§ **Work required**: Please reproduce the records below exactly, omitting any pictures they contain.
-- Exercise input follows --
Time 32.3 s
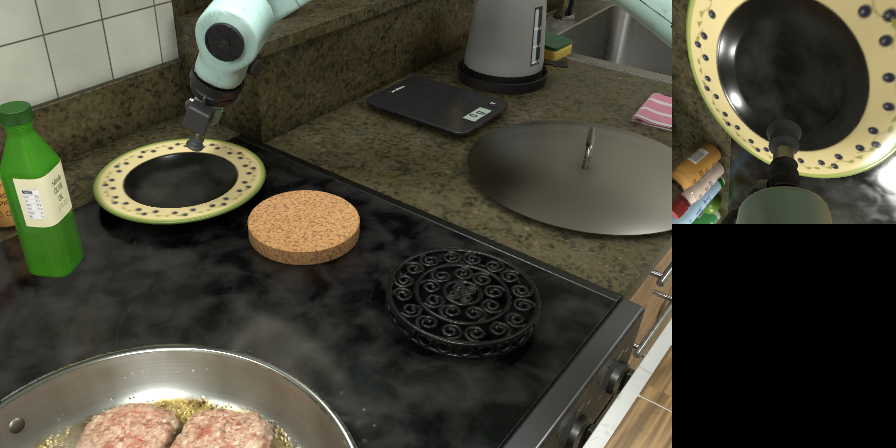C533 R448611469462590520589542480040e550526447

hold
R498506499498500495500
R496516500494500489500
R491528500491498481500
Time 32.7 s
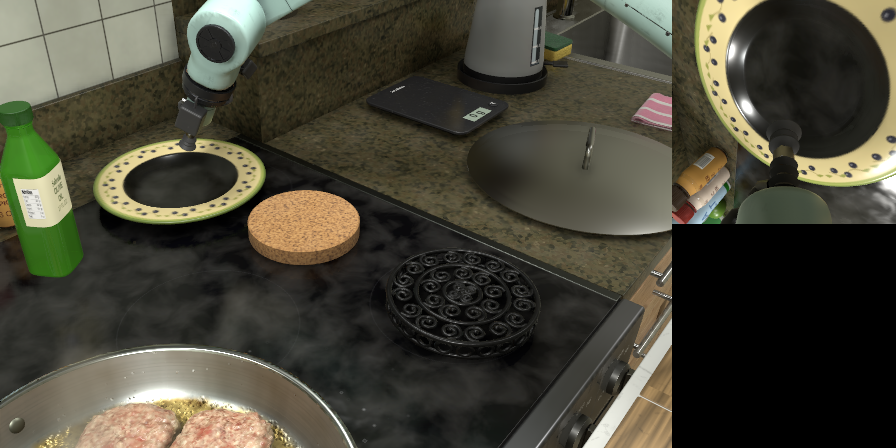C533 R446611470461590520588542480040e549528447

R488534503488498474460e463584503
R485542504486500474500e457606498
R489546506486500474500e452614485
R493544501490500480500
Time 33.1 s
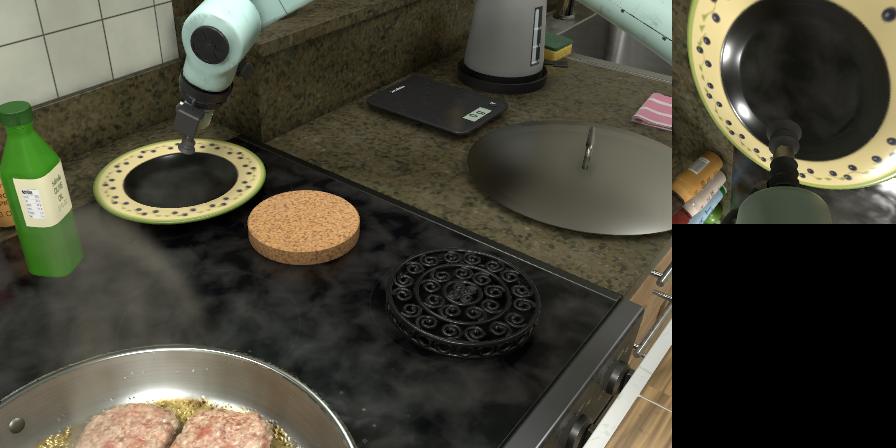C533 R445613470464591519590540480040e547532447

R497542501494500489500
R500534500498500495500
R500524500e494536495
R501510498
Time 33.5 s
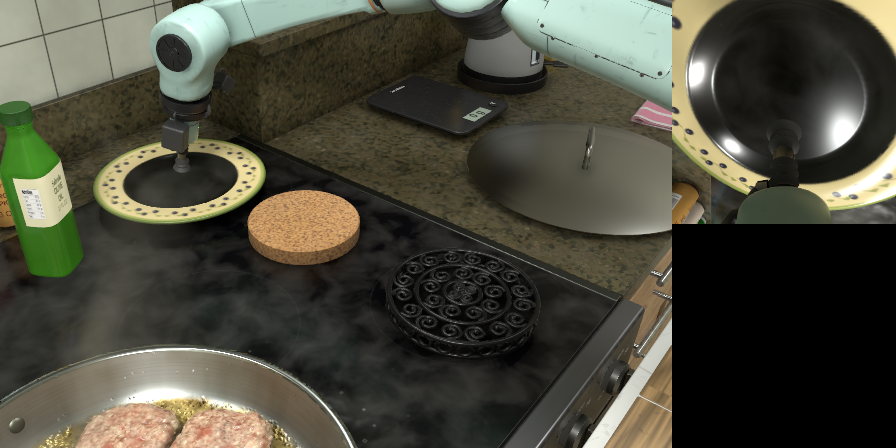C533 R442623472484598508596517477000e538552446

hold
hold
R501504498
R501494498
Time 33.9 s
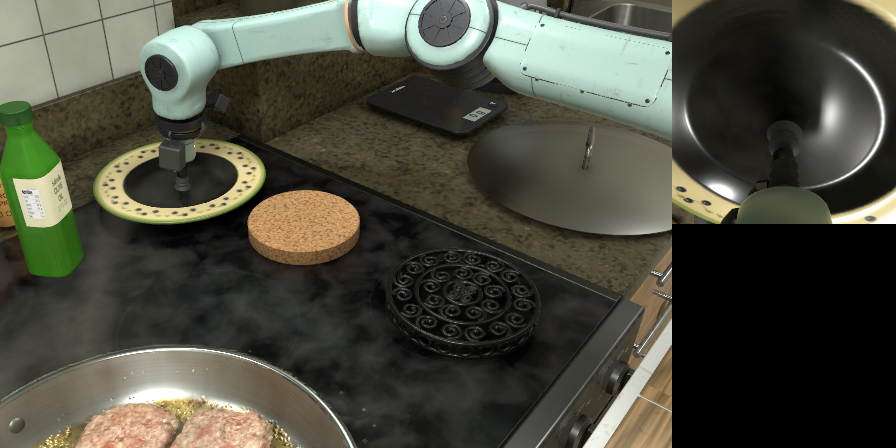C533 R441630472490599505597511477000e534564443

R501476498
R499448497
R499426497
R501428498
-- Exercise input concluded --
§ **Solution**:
Time 32.3 s
C533 R448611469462590520589542480040e550526447

hold
R498506499498500495500
R496516500494500489500
R491528500491498481500
Time 32.7 s
C533 R446611470461590520588542480040e549528447

R488534503488498474460e463584503
R485542504486500474500e457606498
R489546506486500474500e452614485
R493544501490500480500
Time 33.1 s
C533 R445613470464591519590540480040e547532447

R497542501494500489500
R500534500498500495500
R500524500e494536495
R501510498
Time 33.5 s
C533 R442623472484598508596517477000e538552446

hold
hold
R501504498
R501494498
Time 33.9 s
C533 R441630472490599505597511477000e534564443

R501476498
R499448497
R499426497
R501428498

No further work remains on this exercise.